Thursday, August 26, 2010

Sighted Guide

Yesterday, my mobility instructor and I went to Eric's work to teach him some techniques for helping me around. It was An Experience.

Nothing really happened. Nothing touching, or scary, or funny. It's only a story, because it happened. My husband learned how to lead his blind wife. To a seat. In a crowd. Up the stairs. On the elevator. We worked on some things, and then we were done, and now Eric knows how to help.

It isn't like Eric hasn't been leading me for years. I've had night blindness since we met. It was different this way, though. This was sort of like a glimpse into the future. Like he was accepting the challenge.* Okay, so I got a little choked up.

At one point, Eric was being taught how to help me with stairs, and I got this brilliant idea that he should try on the sleep shade I brought, just so he could "see what it was like." So Eric is game, and the mobility instructor starts leading him up the stairs, and I'm following behind, and remember, Eric is at work, so co-workers are watching my husband stumble around on the arm of an old guy (which I hope is a new thing for them), and I realize that I am pretty lucky, because there's no law that says that husbands have to do that for their wives. I checked in Deuteronomy.

So the two of them head up three flights of stairs, and then back down. We open the door to the stairwell.
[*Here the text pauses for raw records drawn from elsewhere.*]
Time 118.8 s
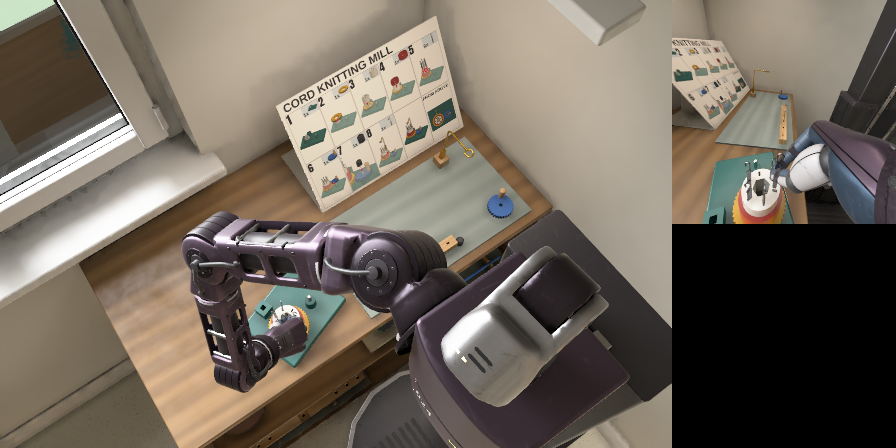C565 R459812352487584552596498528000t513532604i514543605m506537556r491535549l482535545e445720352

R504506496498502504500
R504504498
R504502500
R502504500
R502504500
Eric takes off the shade, and I can see the remnants of anxiety of frustration still lurking behind the look of relief that spreads across his face, and the man is S-W-E-A-T-I-N-G. Marathon sweating. And I instantly feel like a jerk for asking him to do it.
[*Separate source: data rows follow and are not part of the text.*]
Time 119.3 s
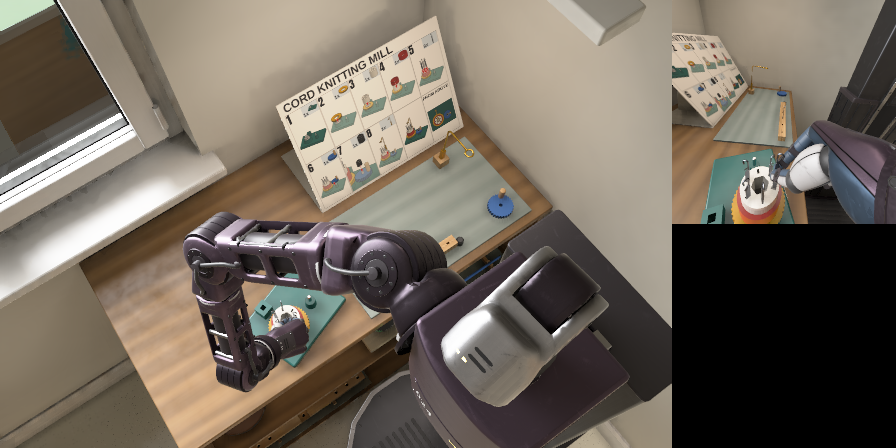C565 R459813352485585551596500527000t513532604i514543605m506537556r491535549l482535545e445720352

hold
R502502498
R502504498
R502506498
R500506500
It's one thing for me to wear the shade. I already know what it's like to not be able to see. It's a whole other thing to ask someone who has never been without sight to walk up and down STAIRS, trusting a man he just met, in front of people he works with. Oh my gosh, I totally traumatized him, didn't I? I'm going to find him skinning cats, applying war paint, and wearing a dress made of sleep shades and Fear. Moral of the story? I suck, Eric doesn't.
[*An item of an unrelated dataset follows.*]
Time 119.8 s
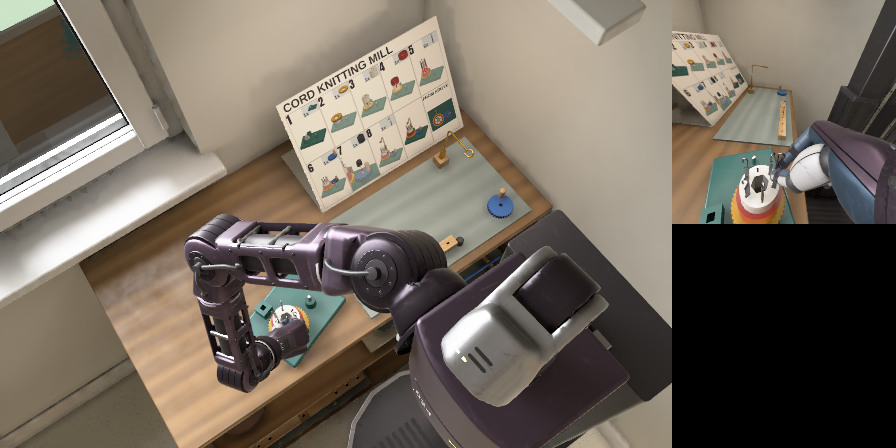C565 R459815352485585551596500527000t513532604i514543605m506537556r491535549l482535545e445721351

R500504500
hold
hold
Oh yeah, I forgot, something funny did happen. On the way over, my mobility instructor asked me three different times what Eric does for a living. Then he asked Eric when he got there. After we left, my mobility instructor turns to me and asks, "So what does your husband do for a living?" So I says to him, I says, "Hearing evaluations." It was funny because it wasn't true.

*Fully realize: I do not consider myself a challenge. It's the stuff we have to do that is the challenge. Just wanted to make that clear.


Becky said...

This will be invaluable training and used often through the years. Your post is so sweet tribute to Eric. Sounds like we are fortunate to have awesome husbands that love and support us in this challenge as we support them in their journey. I am with you -- I don't consider myself a challenge. The RP thing is at times.

monika said...

oh Eric is the best!

Eric said...

It wasn't bad. I was sweating because I'm wicked out of shape. Mostly.

Anonymous said...

Eric will probably not skin cats or anything; he'll probably just go into a ska phase or something.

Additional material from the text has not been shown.